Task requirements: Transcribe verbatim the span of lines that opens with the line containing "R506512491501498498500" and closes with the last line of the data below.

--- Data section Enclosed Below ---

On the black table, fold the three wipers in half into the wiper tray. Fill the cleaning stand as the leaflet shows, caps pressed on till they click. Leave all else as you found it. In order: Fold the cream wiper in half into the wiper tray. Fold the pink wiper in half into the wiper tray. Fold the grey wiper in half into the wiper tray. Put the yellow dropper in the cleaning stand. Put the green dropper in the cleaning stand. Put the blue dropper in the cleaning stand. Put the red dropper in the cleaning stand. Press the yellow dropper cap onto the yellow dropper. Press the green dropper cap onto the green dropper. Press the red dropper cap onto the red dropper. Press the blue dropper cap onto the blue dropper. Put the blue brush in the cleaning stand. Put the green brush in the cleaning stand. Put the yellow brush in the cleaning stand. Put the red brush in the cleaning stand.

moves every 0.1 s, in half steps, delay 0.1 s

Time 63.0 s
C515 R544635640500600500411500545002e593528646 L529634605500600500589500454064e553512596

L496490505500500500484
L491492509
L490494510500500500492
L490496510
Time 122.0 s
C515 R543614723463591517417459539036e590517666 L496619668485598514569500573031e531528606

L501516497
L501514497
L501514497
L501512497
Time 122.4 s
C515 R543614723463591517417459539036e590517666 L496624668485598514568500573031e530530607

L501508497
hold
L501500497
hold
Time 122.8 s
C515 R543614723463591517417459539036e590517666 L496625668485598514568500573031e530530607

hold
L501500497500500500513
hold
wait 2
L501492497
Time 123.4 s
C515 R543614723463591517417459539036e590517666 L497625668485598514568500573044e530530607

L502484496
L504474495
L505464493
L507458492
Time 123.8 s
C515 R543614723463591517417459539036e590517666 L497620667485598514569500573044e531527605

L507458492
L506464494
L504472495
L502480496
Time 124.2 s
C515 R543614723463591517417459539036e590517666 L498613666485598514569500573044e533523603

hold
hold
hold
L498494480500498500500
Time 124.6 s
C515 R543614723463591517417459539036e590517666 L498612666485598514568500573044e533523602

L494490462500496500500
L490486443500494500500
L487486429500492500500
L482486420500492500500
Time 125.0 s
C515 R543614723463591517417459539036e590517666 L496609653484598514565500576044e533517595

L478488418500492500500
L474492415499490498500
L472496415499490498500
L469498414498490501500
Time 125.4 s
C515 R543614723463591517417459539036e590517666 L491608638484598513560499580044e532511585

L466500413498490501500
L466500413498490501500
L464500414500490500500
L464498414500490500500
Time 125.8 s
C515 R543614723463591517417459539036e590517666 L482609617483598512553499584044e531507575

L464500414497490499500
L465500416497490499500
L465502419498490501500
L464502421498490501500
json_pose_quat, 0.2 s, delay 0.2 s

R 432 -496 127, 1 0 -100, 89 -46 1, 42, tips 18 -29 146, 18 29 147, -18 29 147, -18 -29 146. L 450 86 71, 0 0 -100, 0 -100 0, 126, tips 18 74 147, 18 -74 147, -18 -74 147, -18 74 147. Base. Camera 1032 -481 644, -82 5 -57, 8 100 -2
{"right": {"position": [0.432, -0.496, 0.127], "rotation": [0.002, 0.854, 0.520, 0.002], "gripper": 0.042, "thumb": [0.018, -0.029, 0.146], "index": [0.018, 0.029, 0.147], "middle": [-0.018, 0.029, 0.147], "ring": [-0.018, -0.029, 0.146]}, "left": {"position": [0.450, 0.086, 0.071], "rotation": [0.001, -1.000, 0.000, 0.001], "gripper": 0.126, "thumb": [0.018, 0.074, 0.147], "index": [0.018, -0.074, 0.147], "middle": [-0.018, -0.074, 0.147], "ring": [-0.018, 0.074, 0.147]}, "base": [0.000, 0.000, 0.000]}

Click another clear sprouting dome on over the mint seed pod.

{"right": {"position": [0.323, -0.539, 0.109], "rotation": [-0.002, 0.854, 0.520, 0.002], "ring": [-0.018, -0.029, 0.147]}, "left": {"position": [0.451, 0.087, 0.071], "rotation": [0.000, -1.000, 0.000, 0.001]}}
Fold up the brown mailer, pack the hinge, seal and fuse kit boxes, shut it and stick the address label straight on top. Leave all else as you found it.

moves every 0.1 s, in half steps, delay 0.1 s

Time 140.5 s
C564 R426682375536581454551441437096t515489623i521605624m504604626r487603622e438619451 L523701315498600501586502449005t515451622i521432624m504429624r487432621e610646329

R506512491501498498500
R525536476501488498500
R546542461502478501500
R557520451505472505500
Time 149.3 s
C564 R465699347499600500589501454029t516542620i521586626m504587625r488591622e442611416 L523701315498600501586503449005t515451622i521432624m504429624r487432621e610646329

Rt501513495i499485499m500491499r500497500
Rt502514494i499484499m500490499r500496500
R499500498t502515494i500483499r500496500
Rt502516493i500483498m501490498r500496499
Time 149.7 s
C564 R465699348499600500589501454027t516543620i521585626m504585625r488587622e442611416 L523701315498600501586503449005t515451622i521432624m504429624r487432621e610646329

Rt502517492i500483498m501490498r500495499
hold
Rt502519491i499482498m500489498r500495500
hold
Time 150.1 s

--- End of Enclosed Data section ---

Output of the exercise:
R506512491501498498500
R525536476501488498500
R546542461502478501500
R557520451505472505500
Time 149.3 s
C564 R465699347499600500589501454029t516542620i521586626m504587625r488591622e442611416 L523701315498600501586503449005t515451622i521432624m504429624r487432621e610646329

Rt501513495i499485499m500491499r500497500
Rt502514494i499484499m500490499r500496500
R499500498t502515494i500483499r500496500
Rt502516493i500483498m501490498r500496499
Time 149.7 s
C564 R465699348499600500589501454027t516543620i521585626m504585625r488587622e442611416 L523701315498600501586503449005t515451622i521432624m504429624r487432621e610646329

Rt502517492i500483498m501490498r500495499
hold
Rt502519491i499482498m500489498r500495500
hold
Time 150.1 s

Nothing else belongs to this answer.